ForFinder is a search tool for folder and files. You can use that when you Source Code Analysis at your project's local files or other projects that you are download. Enter a root path and keyword to ForFinder.

7 Oct 25, 2022

Modular search for Django

Haystack Author: Daniel Lindsley Date: 2013/07/28 Haystack provides modular search for Django. It features a unified, familiar API that allows you to

3.4k Jan 4, 2023

Full text search for flask.

flask-msearch Installation To install flask-msearch: pip install flask-msearch # when MSEARCH_BACKEND = "whoosh" pip install whoosh blinker # when MSE

197 Dec 29, 2022

Jina allows you to build deep learning-powered search-as-a-service in just minutes

Cloud-native neural search framework for any kind of data

17k Dec 31, 2022

Senginta is All in one Search Engine Scrapper for used by API or Python Module. It's Free!

Senginta is All in one Search Engine Scrapper. With traditional scrapping, Senginta can be powerful to get result from any Search Engine, and convert to Json. Now support only for Google Product Search Engine (GShop, GVideo and many too) and Baidu Search Engine.

33 Nov 21, 2022

A web search server for ParlAI, including Blenderbot2.

Description A web search server for ParlAI, including Blenderbot2. Querying the server: The server reacting correctly: Uses html2text to strip the mar

119 Jan 6, 2023

rclip - AI-Powered Command-Line Photo Search Tool

rclip is a command-line photo search tool based on the awesome OpenAI's CLIP neural network.

394 Dec 12, 2022

Inverted index creation and query search mechanism on Wikipedia pages.

Related tags

Overview

WikiPedia Search Engine

Step 1 : Installing Requirements

Step 2 : Parsing the Data

Step 3 : Merging the Indexes and Creating Secondary Indexes

Step 4 : Running the Search Engine

You might also like...

txtai executes machine-learning workflows to transform data and build AI-powered semantic search applications.

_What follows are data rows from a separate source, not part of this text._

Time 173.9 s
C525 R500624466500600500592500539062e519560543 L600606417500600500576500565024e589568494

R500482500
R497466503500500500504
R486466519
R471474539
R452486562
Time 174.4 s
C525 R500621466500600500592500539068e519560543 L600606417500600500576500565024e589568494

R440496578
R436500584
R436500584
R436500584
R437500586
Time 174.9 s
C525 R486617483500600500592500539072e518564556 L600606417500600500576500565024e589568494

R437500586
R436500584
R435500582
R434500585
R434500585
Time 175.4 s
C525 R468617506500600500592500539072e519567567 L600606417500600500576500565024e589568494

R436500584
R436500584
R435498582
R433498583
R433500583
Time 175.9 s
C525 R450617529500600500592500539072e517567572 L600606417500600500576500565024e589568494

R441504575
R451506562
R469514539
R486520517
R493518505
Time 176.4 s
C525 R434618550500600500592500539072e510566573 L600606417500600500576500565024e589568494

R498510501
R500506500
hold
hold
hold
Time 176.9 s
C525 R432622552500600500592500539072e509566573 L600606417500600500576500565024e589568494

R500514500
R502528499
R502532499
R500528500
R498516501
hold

🔍 Messages Searcher is make for search custom message in all channels in guild and dm.

ForFinder is a search tool for folder and files

Modular search for Django

Full text search for flask.

Jina allows you to build deep learning-powered search-as-a-service in just minutes

Senginta is All in one Search Engine Scrapper for used by API or Python Module. It's Free!

A web search server for ParlAI, including Blenderbot2.

rclip - AI-Powered Command-Line Photo Search Tool

Owner

Piyush Atri

A fast, efficiency python package for searching and getting search results with many different search engines

Deep Image Search - AI-Based Image Search Engine

Search emails from a domain through search engines

Image search service based on imgsmlr extension of PostgreSQL. Support image search by image.

GitScanner is a script to make it easy to search for Exposed Git through an advanced Google search.

Reverse-ikea-image-search - A simple image of ikea search using jina.ai

document organizer with tags and full-text-search, in a simple and clean sqlite3 schema

This project is a sample demo of Arxiv search related to AI/ML Papers built using Streamlit, sentence-transformers and Faiss.

Google Project: Search and auto-complete sentences within given input text files, manipulating data with complex data-structures.

Full-text multi-table search application for Django. Easy to install and use, with good performance.